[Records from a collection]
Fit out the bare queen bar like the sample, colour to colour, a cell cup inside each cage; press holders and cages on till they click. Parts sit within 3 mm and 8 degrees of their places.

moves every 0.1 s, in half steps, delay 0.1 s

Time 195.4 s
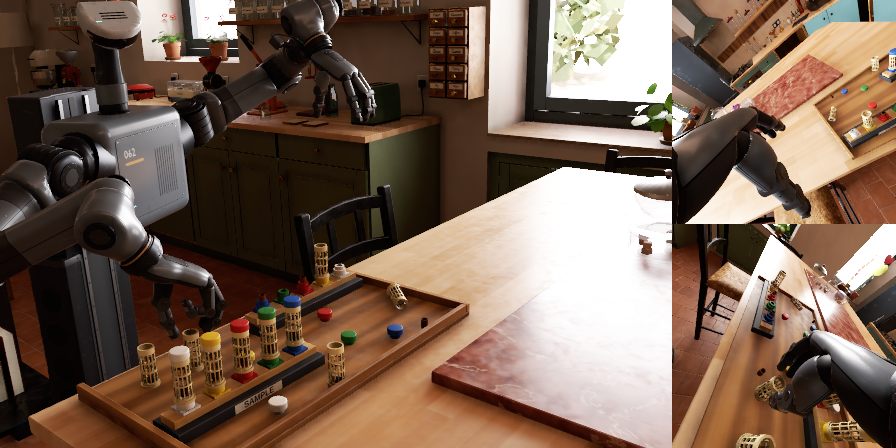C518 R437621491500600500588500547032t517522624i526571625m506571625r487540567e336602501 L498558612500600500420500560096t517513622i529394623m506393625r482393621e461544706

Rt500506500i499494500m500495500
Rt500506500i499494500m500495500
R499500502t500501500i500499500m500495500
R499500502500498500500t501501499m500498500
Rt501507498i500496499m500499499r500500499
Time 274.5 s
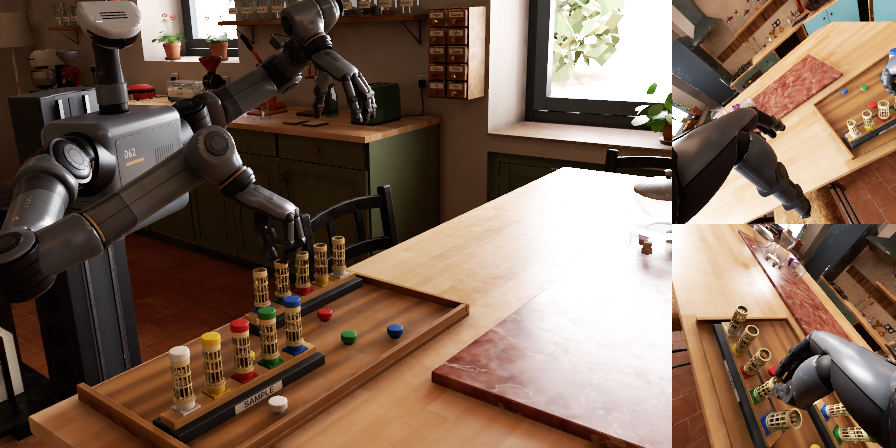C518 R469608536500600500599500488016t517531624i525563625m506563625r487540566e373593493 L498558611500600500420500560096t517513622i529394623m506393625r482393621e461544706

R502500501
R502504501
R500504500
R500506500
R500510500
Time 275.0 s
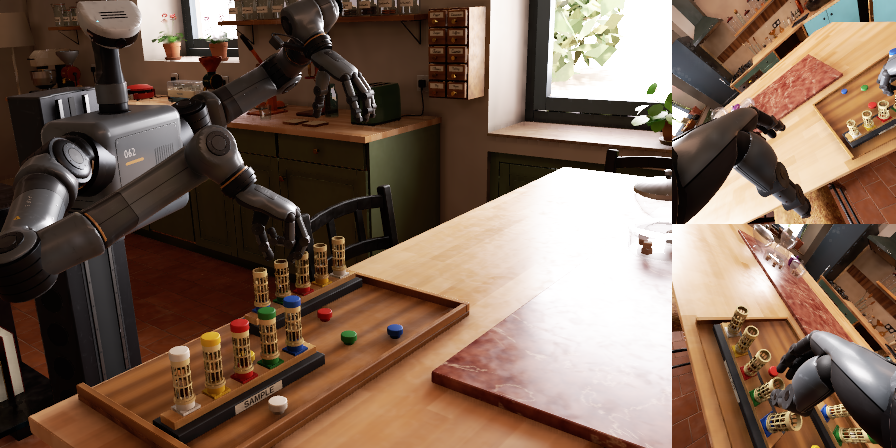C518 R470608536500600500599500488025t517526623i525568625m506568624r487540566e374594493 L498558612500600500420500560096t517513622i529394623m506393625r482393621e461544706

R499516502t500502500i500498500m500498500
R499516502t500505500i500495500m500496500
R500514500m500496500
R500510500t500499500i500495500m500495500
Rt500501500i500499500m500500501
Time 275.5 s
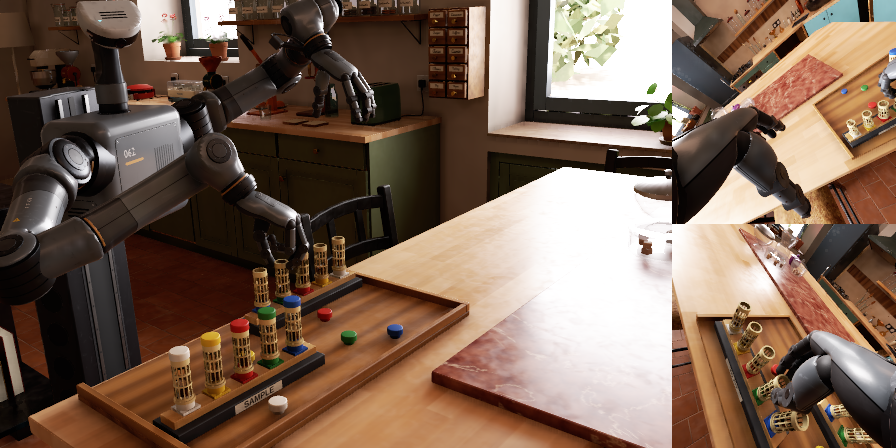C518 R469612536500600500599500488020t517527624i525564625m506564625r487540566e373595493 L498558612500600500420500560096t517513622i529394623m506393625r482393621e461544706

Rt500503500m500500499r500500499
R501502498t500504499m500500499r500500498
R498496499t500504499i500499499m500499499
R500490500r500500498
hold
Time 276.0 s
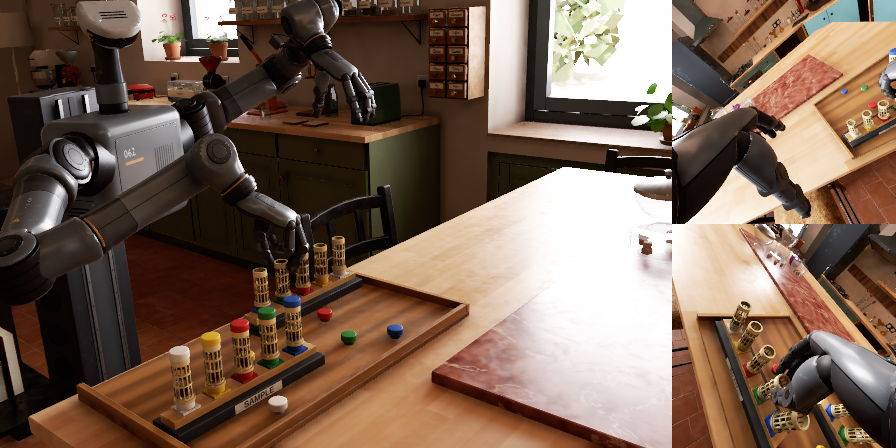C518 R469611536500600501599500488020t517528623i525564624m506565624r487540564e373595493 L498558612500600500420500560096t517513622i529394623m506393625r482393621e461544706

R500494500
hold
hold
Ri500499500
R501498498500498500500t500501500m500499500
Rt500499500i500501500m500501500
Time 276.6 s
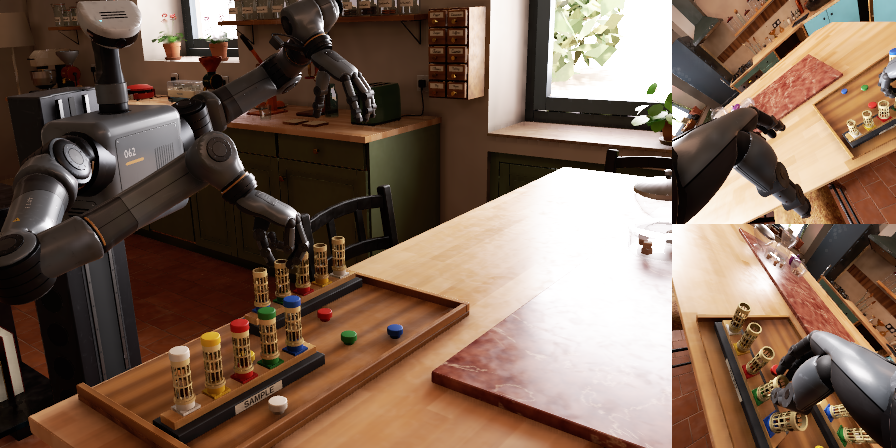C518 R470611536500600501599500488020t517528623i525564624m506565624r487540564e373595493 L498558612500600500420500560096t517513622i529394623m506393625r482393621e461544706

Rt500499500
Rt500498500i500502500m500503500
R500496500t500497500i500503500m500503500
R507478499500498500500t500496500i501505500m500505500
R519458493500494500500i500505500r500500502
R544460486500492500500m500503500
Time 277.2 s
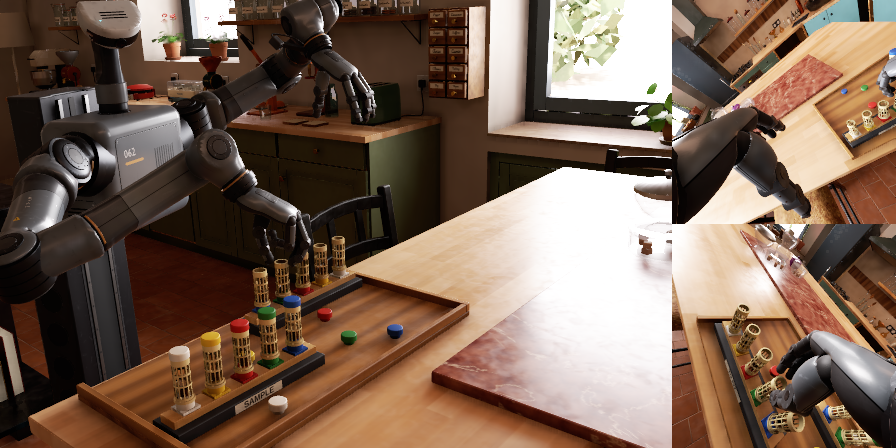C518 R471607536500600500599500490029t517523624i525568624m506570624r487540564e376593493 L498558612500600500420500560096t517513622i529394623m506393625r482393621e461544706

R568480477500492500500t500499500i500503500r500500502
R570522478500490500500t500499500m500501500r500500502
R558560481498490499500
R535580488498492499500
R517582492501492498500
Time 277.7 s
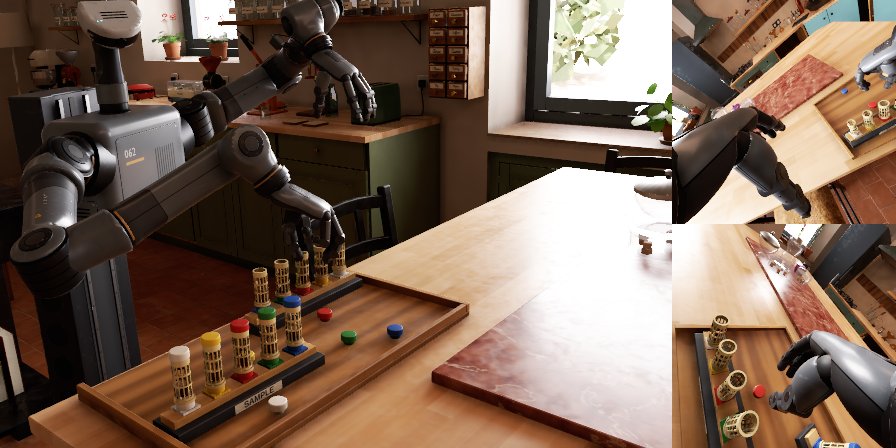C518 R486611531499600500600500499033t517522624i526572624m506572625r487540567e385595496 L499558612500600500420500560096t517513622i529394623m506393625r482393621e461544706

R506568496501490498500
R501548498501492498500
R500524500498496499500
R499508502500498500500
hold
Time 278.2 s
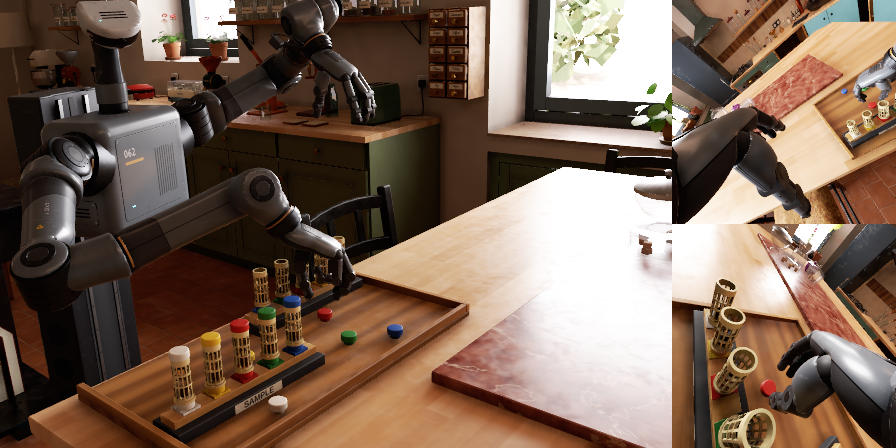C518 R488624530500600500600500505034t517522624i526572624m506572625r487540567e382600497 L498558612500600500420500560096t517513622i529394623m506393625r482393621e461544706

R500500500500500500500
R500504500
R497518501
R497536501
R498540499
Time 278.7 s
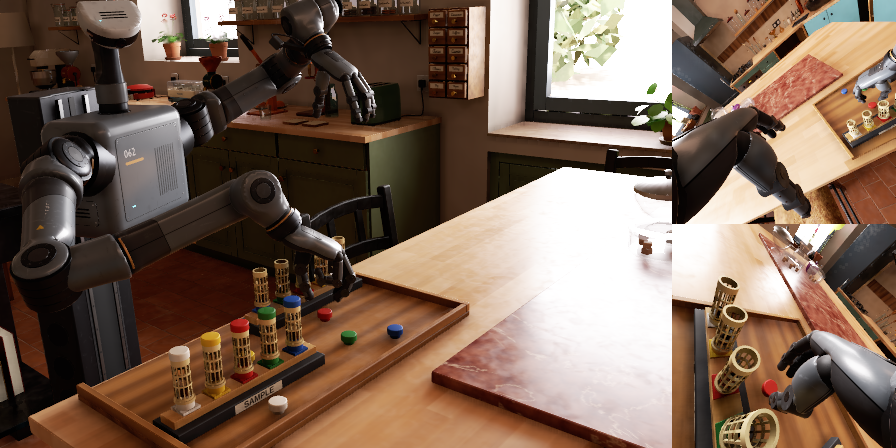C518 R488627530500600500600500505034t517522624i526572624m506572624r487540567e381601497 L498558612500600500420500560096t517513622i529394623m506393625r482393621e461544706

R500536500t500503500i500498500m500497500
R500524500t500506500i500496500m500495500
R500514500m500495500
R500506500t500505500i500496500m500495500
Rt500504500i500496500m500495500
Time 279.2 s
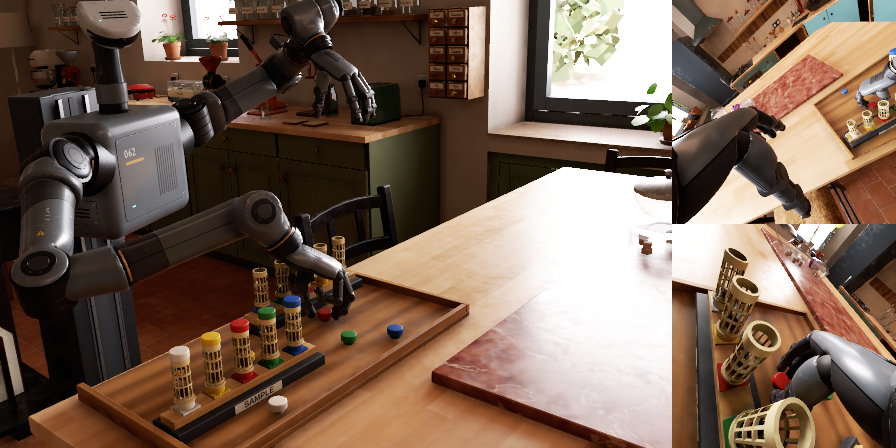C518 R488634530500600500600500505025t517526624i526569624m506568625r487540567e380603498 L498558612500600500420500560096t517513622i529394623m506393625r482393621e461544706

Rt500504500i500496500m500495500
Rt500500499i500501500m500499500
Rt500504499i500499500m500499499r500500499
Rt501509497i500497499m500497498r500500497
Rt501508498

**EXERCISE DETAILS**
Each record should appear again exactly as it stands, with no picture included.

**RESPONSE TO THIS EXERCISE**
Fit out the bare queen bar like the sample, colour to colour, a cell cup inside each cage; press holders and cages on till they click. Parts sit within 3 mm and 8 degrees of their places.

moves every 0.1 s, in half steps, delay 0.1 s

Time 195.4 s
C518 R437621491500600500588500547032t517522624i526571625m506571625r487540567e336602501 L498558612500600500420500560096t517513622i529394623m506393625r482393621e461544706

Rt500506500i499494500m500495500
Rt500506500i499494500m500495500
R499500502t500501500i500499500m500495500
R499500502500498500500t501501499m500498500
Rt501507498i500496499m500499499r500500499
Time 274.5 s
C518 R469608536500600500599500488016t517531624i525563625m506563625r487540566e373593493 L498558611500600500420500560096t517513622i529394623m506393625r482393621e461544706

R502500501
R502504501
R500504500
R500506500
R500510500
Time 275.0 s
C518 R470608536500600500599500488025t517526623i525568625m506568624r487540566e374594493 L498558612500600500420500560096t517513622i529394623m506393625r482393621e461544706

R499516502t500502500i500498500m500498500
R499516502t500505500i500495500m500496500
R500514500m500496500
R500510500t500499500i500495500m500495500
Rt500501500i500499500m500500501
Time 275.5 s
C518 R469612536500600500599500488020t517527624i525564625m506564625r487540566e373595493 L498558612500600500420500560096t517513622i529394623m506393625r482393621e461544706

Rt500503500m500500499r500500499
R501502498t500504499m500500499r500500498
R498496499t500504499i500499499m500499499
R500490500r500500498
hold
Time 276.0 s
C518 R469611536500600501599500488020t517528623i525564624m506565624r487540564e373595493 L498558612500600500420500560096t517513622i529394623m506393625r482393621e461544706

R500494500
hold
hold
Ri500499500
R501498498500498500500t500501500m500499500
Rt500499500i500501500m500501500
Time 276.6 s
C518 R470611536500600501599500488020t517528623i525564624m506565624r487540564e373595493 L498558612500600500420500560096t517513622i529394623m506393625r482393621e461544706

Rt500499500
Rt500498500i500502500m500503500
R500496500t500497500i500503500m500503500
R507478499500498500500t500496500i501505500m500505500
R519458493500494500500i500505500r500500502
R544460486500492500500m500503500
Time 277.2 s
C518 R471607536500600500599500490029t517523624i525568624m506570624r487540564e376593493 L498558612500600500420500560096t517513622i529394623m506393625r482393621e461544706

R568480477500492500500t500499500i500503500r500500502
R570522478500490500500t500499500m500501500r500500502
R558560481498490499500
R535580488498492499500
R517582492501492498500
Time 277.7 s
C518 R486611531499600500600500499033t517522624i526572624m506572625r487540567e385595496 L499558612500600500420500560096t517513622i529394623m506393625r482393621e461544706

R506568496501490498500
R501548498501492498500
R500524500498496499500
R499508502500498500500
hold
Time 278.2 s
C518 R488624530500600500600500505034t517522624i526572624m506572625r487540567e382600497 L498558612500600500420500560096t517513622i529394623m506393625r482393621e461544706

R500500500500500500500
R500504500
R497518501
R497536501
R498540499
Time 278.7 s
C518 R488627530500600500600500505034t517522624i526572624m506572624r487540567e381601497 L498558612500600500420500560096t517513622i529394623m506393625r482393621e461544706

R500536500t500503500i500498500m500497500
R500524500t500506500i500496500m500495500
R500514500m500495500
R500506500t500505500i500496500m500495500
Rt500504500i500496500m500495500
Time 279.2 s
C518 R488634530500600500600500505025t517526624i526569624m506568625r487540567e380603498 L498558612500600500420500560096t517513622i529394623m506393625r482393621e461544706

Rt500504500i500496500m500495500
Rt500500499i500501500m500499500
Rt500504499i500499500m500499499r500500499
Rt501509497i500497499m500497498r500500497
Rt501508498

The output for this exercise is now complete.